Arrive le bouillant Mercutio et son Scherzo de la reine Mab, extrait du Roméo et Juliette de Charles Gounod, rôle qui l’a fait connaître à l’Opéra de Paris la saison passée. Cet air virtuose confirme bien qu’un vrai talent d’artiste peut en faire « quelque chose », d’autant qu’il passe souvent quasi inaperçu et qu’il n’attire que peu d’applaudissements. La grande scène du Comte Almaviva extraite des Noces de Figaro de Wolfgang Amadeus Mozart : Hai gia vinta la causa, surprend car ici l’interprète se laisse entrainer par son tempérament et fronce un peu trop les sourcils, abandonnant à des épaississements de timbre toute la noblesse, même blessée et outragée, du Comte. Le tempo ultra rapide pris ici par Ben Glassberg, à la tête de l’Opéra Orchestre Normandie Rouen, au demeurant parfait par ailleurs, précipite le baryton dans des accents un brin excessifs. La Sérénade de Don Giovanni qui suit le retrouve dans une musicalité qui lui sied beaucoup mieux. Le délicieux duo de La Flûte enchantée, au cour duquel Papageno rencontre sa Papagena (superbe, presque… trop, Elisabeth Boudreault !) dévoile la vis comica du jeune homme qui enchaîne avec le grand soliloque de Billy Bigelow extrait du 1er acte du Carousel de Richard Rodgers, soliloque au cours duquel Billy basculera du côté sombre de sa destinée. Encore une fois la maitrise parfaite de la langue de Shakespeare est indispensable à la prosodie de ce morceau célèbre. HMR se glisse dans ce personnage complexe et les rythmes propres aux comédies musicales américaines avec une aisance confondante. Citons, dans ce programme, sans pour autant avoir été impressionné, La Chanson triste d’Henri Duparc et l’air de Beaucaire extrait de l’ouvrage éponyme d’André Messager.
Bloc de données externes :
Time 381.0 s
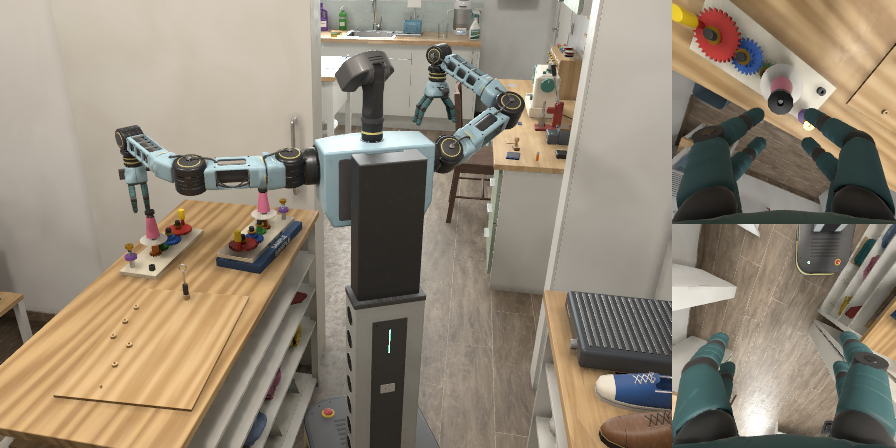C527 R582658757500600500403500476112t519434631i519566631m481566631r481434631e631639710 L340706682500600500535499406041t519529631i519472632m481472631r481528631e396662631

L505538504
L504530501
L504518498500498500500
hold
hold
L’album, enregistré en 2023, se termine, et ce n’est pas un hasard, par le quatrième, sublime et ultime des Rückert Lieder de Gustav Mahler : Ich bin der Welt abhanden gekommen (Je me suis détaché du monde), en somme à lui seul tout un programme et l’affirmation d’un projet discographique ambitieux et cohérent tenu haut la main.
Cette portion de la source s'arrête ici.